La Secretaría de Sustentabilidad, Medio Ambiente y Agua hizo un llamado a la ciudadanía para denunciar las irregularidades detectadas en diversas ladrilleras de Aguascalientes, luego de que se confirmara que muchas de ellas operan sin controles adecuados y generan contaminación que afecta directamente a las familias que viven en zonas cercanas.

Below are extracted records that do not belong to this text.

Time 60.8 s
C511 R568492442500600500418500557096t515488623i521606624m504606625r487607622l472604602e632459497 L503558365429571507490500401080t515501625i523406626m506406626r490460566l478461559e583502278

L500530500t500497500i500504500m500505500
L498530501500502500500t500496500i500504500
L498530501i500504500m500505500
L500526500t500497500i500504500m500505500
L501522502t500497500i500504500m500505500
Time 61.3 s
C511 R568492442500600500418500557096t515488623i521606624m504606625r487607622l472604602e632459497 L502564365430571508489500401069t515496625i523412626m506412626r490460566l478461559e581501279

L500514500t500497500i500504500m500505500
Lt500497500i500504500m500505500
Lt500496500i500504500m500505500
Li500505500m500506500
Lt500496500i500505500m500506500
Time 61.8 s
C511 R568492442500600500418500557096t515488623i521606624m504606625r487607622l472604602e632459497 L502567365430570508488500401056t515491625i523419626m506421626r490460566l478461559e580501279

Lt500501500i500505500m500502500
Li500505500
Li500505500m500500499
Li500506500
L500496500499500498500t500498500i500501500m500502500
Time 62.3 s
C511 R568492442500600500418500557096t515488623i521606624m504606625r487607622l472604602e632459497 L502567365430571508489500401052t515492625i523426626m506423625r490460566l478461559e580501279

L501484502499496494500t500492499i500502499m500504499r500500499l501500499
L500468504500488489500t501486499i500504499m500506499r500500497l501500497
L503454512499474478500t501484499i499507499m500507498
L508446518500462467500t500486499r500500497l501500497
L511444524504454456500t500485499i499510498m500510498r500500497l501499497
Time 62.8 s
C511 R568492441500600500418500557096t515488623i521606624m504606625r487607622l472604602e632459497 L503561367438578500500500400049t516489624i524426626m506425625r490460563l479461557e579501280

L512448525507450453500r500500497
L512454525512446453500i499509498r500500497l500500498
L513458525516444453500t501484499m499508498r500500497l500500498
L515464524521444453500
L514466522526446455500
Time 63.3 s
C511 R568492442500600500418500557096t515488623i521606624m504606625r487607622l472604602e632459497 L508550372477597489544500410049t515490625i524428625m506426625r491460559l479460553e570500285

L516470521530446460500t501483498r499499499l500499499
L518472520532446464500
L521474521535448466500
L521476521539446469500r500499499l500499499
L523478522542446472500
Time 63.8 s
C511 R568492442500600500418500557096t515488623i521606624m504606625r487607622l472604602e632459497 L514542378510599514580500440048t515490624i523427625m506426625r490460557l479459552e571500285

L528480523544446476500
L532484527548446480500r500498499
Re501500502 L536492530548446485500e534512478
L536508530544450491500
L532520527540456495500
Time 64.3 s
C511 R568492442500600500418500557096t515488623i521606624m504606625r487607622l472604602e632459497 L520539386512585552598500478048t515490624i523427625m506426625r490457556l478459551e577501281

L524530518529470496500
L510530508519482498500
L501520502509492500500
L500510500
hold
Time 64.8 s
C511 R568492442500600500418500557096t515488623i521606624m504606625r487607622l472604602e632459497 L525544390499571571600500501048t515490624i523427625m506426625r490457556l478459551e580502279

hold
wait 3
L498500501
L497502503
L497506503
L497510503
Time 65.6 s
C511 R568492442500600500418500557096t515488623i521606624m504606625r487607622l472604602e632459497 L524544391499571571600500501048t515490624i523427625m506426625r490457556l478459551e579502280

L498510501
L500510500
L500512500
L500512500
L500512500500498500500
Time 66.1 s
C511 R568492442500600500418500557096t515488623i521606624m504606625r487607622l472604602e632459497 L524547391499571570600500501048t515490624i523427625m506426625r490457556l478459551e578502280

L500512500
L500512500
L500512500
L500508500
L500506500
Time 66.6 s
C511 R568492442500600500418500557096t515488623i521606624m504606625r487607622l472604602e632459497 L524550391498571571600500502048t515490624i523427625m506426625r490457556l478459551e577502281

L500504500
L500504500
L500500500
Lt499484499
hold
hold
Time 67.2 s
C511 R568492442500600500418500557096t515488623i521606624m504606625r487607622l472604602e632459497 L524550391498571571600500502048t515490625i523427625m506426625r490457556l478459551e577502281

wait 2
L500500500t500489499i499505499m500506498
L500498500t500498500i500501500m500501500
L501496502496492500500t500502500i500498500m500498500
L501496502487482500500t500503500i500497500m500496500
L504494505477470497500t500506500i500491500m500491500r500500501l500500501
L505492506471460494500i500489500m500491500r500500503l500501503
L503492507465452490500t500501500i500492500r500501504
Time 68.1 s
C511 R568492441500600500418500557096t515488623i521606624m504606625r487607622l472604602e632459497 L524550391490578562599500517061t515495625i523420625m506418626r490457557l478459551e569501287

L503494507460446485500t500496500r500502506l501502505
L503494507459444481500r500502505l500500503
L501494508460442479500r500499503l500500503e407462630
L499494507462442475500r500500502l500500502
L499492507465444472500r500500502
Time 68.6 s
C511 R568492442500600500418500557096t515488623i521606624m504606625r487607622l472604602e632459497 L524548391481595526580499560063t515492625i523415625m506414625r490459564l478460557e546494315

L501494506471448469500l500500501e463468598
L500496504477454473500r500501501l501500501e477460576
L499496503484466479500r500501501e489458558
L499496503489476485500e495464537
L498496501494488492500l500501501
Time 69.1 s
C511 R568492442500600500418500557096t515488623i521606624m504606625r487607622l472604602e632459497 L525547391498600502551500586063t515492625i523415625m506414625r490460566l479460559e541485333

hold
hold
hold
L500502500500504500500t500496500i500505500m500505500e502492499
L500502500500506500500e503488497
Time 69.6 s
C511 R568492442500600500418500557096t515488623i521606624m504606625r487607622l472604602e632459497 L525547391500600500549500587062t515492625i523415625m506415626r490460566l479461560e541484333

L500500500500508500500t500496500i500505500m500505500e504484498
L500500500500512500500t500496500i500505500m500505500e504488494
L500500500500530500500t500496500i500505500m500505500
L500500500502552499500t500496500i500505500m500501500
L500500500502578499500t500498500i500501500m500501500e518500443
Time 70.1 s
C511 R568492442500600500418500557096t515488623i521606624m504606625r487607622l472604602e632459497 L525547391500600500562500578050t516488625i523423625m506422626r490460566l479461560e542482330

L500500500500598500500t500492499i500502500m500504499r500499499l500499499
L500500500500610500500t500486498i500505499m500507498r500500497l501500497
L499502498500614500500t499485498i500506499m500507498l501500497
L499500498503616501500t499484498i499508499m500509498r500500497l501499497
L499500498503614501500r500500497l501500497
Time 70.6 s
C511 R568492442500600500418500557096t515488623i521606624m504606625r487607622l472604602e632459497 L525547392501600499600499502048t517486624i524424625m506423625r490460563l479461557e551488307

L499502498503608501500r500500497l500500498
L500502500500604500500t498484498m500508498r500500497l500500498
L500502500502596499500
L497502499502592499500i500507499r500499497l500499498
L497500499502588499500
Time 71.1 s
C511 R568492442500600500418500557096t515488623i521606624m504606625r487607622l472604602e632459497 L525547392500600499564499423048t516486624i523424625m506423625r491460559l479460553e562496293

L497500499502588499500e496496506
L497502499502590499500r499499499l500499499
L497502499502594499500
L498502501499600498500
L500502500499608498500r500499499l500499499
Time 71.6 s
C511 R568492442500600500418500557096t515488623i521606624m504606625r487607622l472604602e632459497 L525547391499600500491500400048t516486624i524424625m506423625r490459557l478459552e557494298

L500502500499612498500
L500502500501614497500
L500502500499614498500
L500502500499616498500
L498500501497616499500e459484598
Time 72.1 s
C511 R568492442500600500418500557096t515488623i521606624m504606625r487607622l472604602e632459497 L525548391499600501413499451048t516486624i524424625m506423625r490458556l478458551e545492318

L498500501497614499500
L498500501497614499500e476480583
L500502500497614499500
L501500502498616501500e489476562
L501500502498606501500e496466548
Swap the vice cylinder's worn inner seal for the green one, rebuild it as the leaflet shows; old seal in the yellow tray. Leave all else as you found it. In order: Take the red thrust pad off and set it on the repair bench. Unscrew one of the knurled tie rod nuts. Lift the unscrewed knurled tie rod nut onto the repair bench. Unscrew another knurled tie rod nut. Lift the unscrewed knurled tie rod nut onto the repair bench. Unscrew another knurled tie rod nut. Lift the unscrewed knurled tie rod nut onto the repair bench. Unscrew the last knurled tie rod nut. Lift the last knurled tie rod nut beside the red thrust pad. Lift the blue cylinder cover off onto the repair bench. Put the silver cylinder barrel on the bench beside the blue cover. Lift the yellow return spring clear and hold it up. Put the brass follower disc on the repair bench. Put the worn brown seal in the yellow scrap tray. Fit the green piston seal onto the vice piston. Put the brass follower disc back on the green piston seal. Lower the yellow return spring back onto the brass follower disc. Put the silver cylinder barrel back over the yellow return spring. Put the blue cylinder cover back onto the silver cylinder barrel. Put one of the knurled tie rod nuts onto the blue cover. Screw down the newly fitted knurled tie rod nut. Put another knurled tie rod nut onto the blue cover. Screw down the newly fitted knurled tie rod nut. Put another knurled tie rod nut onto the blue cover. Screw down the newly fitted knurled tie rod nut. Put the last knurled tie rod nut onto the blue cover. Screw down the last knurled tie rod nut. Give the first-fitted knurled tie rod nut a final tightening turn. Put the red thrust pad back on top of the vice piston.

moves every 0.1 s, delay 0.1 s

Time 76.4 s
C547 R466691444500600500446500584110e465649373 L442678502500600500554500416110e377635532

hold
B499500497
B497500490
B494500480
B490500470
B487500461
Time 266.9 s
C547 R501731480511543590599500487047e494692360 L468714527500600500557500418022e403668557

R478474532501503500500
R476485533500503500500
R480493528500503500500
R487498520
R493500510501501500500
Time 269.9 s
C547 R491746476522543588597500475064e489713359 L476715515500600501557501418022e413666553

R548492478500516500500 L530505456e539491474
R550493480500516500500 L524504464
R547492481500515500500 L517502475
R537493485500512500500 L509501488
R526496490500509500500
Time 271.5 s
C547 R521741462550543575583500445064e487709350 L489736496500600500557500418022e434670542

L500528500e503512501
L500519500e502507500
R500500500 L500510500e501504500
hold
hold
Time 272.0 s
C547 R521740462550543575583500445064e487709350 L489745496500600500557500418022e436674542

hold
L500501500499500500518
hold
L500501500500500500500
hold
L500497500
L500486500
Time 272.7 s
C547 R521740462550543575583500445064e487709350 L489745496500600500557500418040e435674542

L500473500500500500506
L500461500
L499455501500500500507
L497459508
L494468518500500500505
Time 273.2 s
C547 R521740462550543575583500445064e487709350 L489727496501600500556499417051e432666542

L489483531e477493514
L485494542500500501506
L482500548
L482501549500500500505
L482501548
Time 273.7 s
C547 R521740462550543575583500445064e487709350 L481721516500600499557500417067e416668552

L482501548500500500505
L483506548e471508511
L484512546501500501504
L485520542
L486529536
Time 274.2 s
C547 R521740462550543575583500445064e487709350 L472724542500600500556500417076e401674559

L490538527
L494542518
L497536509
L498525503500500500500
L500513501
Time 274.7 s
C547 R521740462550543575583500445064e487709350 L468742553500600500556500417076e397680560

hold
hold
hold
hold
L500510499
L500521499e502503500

Aunque la vigilancia y verificación de estos establecimientos corresponde a la Procuraduría de Protección al Ambiente, la dependencia estatal subrayó que la participación ciudadana es clave para acelerar las inspecciones y sanciones. Las denuncias permiten identificar ladrilleras que operan fuera de norma, utilizan combustibles indebidos o generan emisiones peligrosas.
🔹 Contaminantes que afectan la salud
Expertos han señalado que la producción de ladrillo artesanal puede liberar sustancias altamente dañinas para el aire y para quienes viven alrededor. Entre los contaminantes más preocupantes se encuentra el carbono negro, un residuo derivado de la quema de biomasa y combustibles no permitidos.
Este material está asociado con:
- Problemas respiratorios.
- Alergias y afectaciones en la piel.
- Riesgos cardiovasculares.
- Deterioro de la calidad del aire en zonas urbanas.
Vecinos de distintas comunidades han reportado molestias constantes por humo, ceniza y olores tóxicos, especialmente en ladrilleras que operan de manera clandestina o sin permisos actualizados.
🔹 Llamado a denunciar
La Secretaría insistió en que cualquier persona puede reportar:
- Emisiones excesivas de humo.
- Olores fuertes o tóxicos.
- Quema de materiales no permitidos.
- Actividades nocturnas o sospechosas.
- Ladrilleras que operan sin medidas de seguridad.
Las denuncias se canalizan directamente a la Procuraduría de Protección al Ambiente, encargada de realizar visitas, inspecciones y, en su caso, aplicar sanciones.
🔹 Un problema que requiere acción conjunta
Aunque las autoridades mantienen operativos de vigilancia, reconocen que el problema persiste desde hace años y que la solución requiere coordinación entre gobierno, productores y ciudadanía.
El mensaje es claro: la contaminación de las ladrilleras no es un asunto menor, y denunciar irregularidades es fundamental para proteger la salud de las comunidades y mejorar la calidad del aire en Aguascalientes.